LOCUÇÃO PREPOSITIVA
Em
editorial intitulado “A Lei não é o Problema”, o jornal Estadão enaltece a
decisão de Marco Aurélio, que mandou soltar o traficante André do Zap. Diz o editorial que “as disposições legais
vigentes não são apenas corretas, como essenciais...” E cita o parágrafo único
do art. 316 do CPP: “decretada a prisão preventiva, deverá o órgão emissor da
decisão revisar a necessidade de sua manutenção a cada 90 (noventa) dias,
mediante decisão fundamentada, de ofício, sob pena de tornar a prisão ilegal”.
São dois os problemas: a lei e os que não sabem ler. O aprendizado
do idioma que não foi regado com boas leituras dá nisso. As pessoas juntam as
letras e formam palavras. Mas, não entendem o texto, porque o léxico pobre as
impede de gerir aquele processo de inteligência, que envolve conhecimentos
gramaticais.
Que o povo fique só nas palavras, sem atinar com o verdadeiro
sentido de sua expressão, vá lá. Mas que jornalistas não saibam joeirar
gramaticalmente um texto, é imperdoável. Mesmo que tenham sido arrastados ingenuamente
pela ilusão de que “notório saber jurídico” é a trena de medir toga de ministro
do STF em senhores de augusta sabedoria.
Todo mundo sabe que não é bem assim. Todo o mundo sabe que, na
selva da politicagem, a Constituição Federal é interpretada ao sabor de
interesses pessoais ou de grupos, e que, para ser ministro do STF, requisito
indispensável é só ter padrinhos no poder.

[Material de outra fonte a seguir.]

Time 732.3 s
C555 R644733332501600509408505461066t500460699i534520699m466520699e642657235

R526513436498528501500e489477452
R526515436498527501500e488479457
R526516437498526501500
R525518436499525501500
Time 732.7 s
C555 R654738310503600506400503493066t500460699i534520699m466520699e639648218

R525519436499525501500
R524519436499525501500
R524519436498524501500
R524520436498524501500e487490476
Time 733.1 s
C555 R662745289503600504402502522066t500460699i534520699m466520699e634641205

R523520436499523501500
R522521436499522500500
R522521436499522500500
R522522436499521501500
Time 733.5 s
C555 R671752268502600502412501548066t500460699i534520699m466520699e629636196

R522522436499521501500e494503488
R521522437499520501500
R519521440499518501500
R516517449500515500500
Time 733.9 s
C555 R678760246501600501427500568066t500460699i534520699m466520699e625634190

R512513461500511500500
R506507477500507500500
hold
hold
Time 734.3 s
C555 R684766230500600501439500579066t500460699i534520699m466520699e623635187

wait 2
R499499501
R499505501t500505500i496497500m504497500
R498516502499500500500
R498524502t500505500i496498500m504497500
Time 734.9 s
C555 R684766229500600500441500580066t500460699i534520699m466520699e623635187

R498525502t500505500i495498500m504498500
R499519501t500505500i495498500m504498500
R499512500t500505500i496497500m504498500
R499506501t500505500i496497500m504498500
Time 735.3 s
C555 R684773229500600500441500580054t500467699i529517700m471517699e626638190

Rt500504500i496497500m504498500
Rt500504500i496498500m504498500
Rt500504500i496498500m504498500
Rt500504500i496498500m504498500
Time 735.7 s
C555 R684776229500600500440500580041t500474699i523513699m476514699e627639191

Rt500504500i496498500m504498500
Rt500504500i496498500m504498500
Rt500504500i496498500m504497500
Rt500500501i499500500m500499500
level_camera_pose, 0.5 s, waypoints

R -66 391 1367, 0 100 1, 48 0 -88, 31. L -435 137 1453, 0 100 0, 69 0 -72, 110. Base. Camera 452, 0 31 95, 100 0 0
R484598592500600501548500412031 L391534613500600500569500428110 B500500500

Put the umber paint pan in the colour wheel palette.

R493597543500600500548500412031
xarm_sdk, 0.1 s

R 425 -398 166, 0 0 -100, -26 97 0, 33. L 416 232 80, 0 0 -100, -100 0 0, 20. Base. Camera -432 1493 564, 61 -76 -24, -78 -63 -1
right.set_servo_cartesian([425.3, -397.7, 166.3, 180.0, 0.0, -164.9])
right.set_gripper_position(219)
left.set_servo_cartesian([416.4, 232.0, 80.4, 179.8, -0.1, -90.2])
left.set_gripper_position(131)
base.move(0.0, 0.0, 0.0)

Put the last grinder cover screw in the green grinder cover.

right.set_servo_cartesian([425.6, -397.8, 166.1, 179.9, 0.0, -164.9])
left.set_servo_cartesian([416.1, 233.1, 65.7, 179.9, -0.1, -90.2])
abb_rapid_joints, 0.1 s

A locução prepositiva é uma expressão com função conectiva, destinada
a ligar termos ou orações, fazendo as vezes de preposição. “Sob pena de” é uma
locução prepositiva que significa “estar sujeito” a possíveis consequências.
Por exemplo, na entrada de uma caverna pode haver um cartaz assim:
“não entre, sob pena de ser devorado por um leão”. Isso não quer dizer que haja
um leão lá dentro. Tanto pode ser a morada de um leão, como um lugar
habitualmente visitado por leões. Não quer dizer que basta entrar na caverna,
para ser devorado por um leão. O leão pode estar dormindo, pode não ter dentes,
pode estar saciado... Então, quem entrar lá “está sujeito”: estará se expondo a
virar comida. Trata-se de advertência, e não de um juízo perfeito e acabado,
tipo: entrou, tá ralado.
Se a redação do parágrafo único do art. 316 do CPP foi movida pela
intenção que, no dispositivo, Marco Aurélio e os editorialistas leram, o
legislador é ruim no vernáculo. Além de desconhecer o sentido da locução “sob
pena de”, deixou a oração “tornar a prisão ilegal” à mercê de sujeito ambíguo,
omitindo o reflexivo “se”, que definiria aquela função gramatical. E, sem
técnica legislativa, emprestou natureza de perempção à inatividade judicial,
criou outra prisão provisória, e enxertou um “de ofício” que exclui
requerimentos.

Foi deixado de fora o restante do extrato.